Flying surfaces are covered in jap tissue over mylar and the remainder of the model jap tissue only.
Coloured with Humbrol enamels except for the white which is acrylic.
Surface texture was worked somewhat with a 3B pencil to produce panel lines, just, and weathered appearance.
Whole model will be finished in a mixture of glosscote and satincote to achieve final finish. The top surfaces are a lot duller than the gloss undersides.
Scale detail, I thought, would be minimal but the more you look the more you see and there are lumps bumps and sticky out bits all over the model. At this point there is only the ariels to fit, 5 of them, and fuselage nav' lights.
Just need some calm dry weather to trim the model to a safe flying pattern.

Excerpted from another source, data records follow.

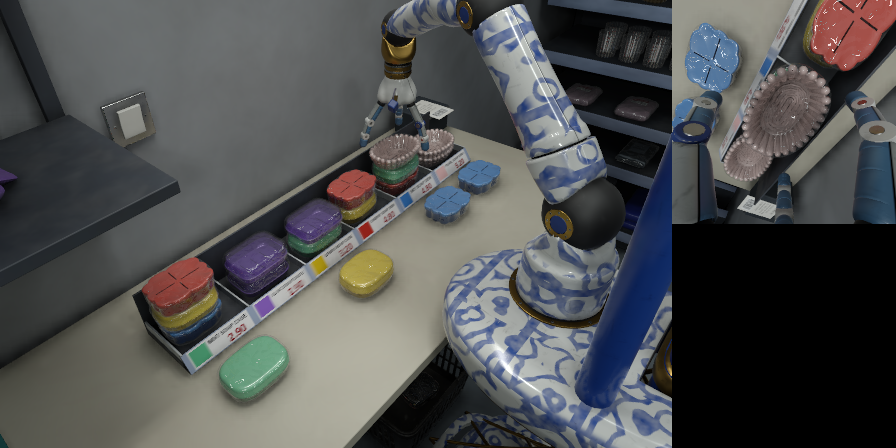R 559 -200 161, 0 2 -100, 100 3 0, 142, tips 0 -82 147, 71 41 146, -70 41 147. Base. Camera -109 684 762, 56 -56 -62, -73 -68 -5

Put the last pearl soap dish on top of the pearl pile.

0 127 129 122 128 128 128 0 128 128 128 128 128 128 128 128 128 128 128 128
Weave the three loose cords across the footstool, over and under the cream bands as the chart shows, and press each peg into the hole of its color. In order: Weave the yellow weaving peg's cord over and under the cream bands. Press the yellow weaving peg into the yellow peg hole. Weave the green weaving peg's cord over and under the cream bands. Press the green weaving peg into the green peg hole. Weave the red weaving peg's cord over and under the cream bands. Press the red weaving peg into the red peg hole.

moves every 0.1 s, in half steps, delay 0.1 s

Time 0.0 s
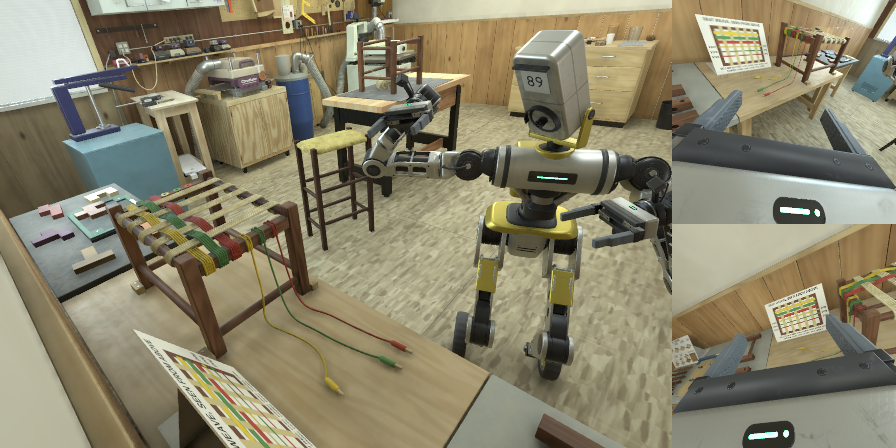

Regrettably trimming this model proved to be a challenge I could not overcome and in my efforts it slowly destroyed itself over many attempts. This is, so far, the only scale model to beat me.

The conclusion for this was for a number of reasons.

Model was too heavy. Not a lot of wing to hold it up in the air. Brushless motors were not able to be synchronized close enough.

The consensus of opinions by my fellow competitors was that the three fin rudders were the main cause. These were far too powerful to set to give a consistent flight pattern. Model climbed and then when the rudders took hold it would dive in left or right. "oh gosh"

Learnt a lot from this model and put the failure down to experience.